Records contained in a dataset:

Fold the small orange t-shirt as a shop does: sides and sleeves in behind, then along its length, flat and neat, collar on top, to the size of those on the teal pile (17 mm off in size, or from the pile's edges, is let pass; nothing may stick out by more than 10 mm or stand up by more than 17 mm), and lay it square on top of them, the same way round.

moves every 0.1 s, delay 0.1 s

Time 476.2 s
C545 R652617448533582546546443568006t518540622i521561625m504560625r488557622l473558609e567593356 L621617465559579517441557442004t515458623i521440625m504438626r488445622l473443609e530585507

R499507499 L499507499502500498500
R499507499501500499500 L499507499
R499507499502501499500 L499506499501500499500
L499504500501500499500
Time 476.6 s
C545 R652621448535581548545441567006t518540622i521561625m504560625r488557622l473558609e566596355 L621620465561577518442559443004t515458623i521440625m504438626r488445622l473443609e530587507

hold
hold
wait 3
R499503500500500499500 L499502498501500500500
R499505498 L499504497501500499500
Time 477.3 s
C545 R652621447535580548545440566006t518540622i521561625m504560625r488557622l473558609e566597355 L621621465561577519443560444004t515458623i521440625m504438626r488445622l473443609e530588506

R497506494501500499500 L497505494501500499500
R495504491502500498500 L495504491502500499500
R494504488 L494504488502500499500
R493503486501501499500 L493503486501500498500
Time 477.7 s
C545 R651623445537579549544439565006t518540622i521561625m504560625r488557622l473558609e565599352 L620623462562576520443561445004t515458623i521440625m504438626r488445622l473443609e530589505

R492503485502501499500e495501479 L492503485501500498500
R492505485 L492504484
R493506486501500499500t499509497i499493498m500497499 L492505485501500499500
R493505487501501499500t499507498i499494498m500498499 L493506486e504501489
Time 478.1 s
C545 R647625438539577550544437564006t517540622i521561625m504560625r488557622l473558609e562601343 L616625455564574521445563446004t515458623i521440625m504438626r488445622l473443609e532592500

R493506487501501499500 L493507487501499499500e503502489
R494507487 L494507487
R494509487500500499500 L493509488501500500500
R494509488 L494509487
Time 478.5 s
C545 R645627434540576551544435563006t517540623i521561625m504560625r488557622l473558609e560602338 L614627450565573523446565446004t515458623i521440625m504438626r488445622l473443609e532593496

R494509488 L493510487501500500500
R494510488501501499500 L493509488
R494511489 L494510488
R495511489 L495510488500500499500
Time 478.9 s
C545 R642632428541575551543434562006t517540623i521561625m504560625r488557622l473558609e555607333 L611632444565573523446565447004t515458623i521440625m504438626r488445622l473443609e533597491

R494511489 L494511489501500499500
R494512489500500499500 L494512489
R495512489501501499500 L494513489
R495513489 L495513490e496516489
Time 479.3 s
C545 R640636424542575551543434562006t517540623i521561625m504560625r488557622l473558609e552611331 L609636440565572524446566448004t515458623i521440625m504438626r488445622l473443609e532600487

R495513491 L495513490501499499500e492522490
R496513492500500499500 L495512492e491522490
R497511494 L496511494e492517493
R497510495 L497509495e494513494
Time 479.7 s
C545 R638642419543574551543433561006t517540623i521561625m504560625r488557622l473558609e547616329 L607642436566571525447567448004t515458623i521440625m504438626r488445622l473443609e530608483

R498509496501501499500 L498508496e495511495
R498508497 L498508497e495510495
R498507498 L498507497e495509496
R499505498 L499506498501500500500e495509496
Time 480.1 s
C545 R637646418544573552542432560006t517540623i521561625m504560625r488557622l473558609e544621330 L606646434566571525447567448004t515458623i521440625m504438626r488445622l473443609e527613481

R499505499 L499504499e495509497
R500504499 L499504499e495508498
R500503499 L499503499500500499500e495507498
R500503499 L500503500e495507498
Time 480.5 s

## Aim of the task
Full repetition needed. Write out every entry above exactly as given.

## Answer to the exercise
Fold the small orange t-shirt as a shop does: sides and sleeves in behind, then along its length, flat and neat, collar on top, to the size of those on the teal pile (17 mm off in size, or from the pile's edges, is let pass; nothing may stick out by more than 10 mm or stand up by more than 17 mm), and lay it square on top of them, the same way round.

moves every 0.1 s, delay 0.1 s

Time 476.2 s
C545 R652617448533582546546443568006t518540622i521561625m504560625r488557622l473558609e567593356 L621617465559579517441557442004t515458623i521440625m504438626r488445622l473443609e530585507

R499507499 L499507499502500498500
R499507499501500499500 L499507499
R499507499502501499500 L499506499501500499500
L499504500501500499500
Time 476.6 s
C545 R652621448535581548545441567006t518540622i521561625m504560625r488557622l473558609e566596355 L621620465561577518442559443004t515458623i521440625m504438626r488445622l473443609e530587507

hold
hold
wait 3
R499503500500500499500 L499502498501500500500
R499505498 L499504497501500499500
Time 477.3 s
C545 R652621447535580548545440566006t518540622i521561625m504560625r488557622l473558609e566597355 L621621465561577519443560444004t515458623i521440625m504438626r488445622l473443609e530588506

R497506494501500499500 L497505494501500499500
R495504491502500498500 L495504491502500499500
R494504488 L494504488502500499500
R493503486501501499500 L493503486501500498500
Time 477.7 s
C545 R651623445537579549544439565006t518540622i521561625m504560625r488557622l473558609e565599352 L620623462562576520443561445004t515458623i521440625m504438626r488445622l473443609e530589505

R492503485502501499500e495501479 L492503485501500498500
R492505485 L492504484
R493506486501500499500t499509497i499493498m500497499 L492505485501500499500
R493505487501501499500t499507498i499494498m500498499 L493506486e504501489
Time 478.1 s
C545 R647625438539577550544437564006t517540622i521561625m504560625r488557622l473558609e562601343 L616625455564574521445563446004t515458623i521440625m504438626r488445622l473443609e532592500

R493506487501501499500 L493507487501499499500e503502489
R494507487 L494507487
R494509487500500499500 L493509488501500500500
R494509488 L494509487
Time 478.5 s
C545 R645627434540576551544435563006t517540623i521561625m504560625r488557622l473558609e560602338 L614627450565573523446565446004t515458623i521440625m504438626r488445622l473443609e532593496

R494509488 L493510487501500500500
R494510488501501499500 L493509488
R494511489 L494510488
R495511489 L495510488500500499500
Time 478.9 s
C545 R642632428541575551543434562006t517540623i521561625m504560625r488557622l473558609e555607333 L611632444565573523446565447004t515458623i521440625m504438626r488445622l473443609e533597491

R494511489 L494511489501500499500
R494512489500500499500 L494512489
R495512489501501499500 L494513489
R495513489 L495513490e496516489
Time 479.3 s
C545 R640636424542575551543434562006t517540623i521561625m504560625r488557622l473558609e552611331 L609636440565572524446566448004t515458623i521440625m504438626r488445622l473443609e532600487

R495513491 L495513490501499499500e492522490
R496513492500500499500 L495512492e491522490
R497511494 L496511494e492517493
R497510495 L497509495e494513494
Time 479.7 s
C545 R638642419543574551543433561006t517540623i521561625m504560625r488557622l473558609e547616329 L607642436566571525447567448004t515458623i521440625m504438626r488445622l473443609e530608483

R498509496501501499500 L498508496e495511495
R498508497 L498508497e495510495
R498507498 L498507497e495509496
R499505498 L499506498501500500500e495509496
Time 480.1 s
C545 R637646418544573552542432560006t517540623i521561625m504560625r488557622l473558609e544621330 L606646434566571525447567448004t515458623i521440625m504438626r488445622l473443609e527613481

R499505499 L499504499e495509497
R500504499 L499504499e495508498
R500503499 L499503499500500499500e495507498
R500503499 L500503500e495507498
Time 480.5 s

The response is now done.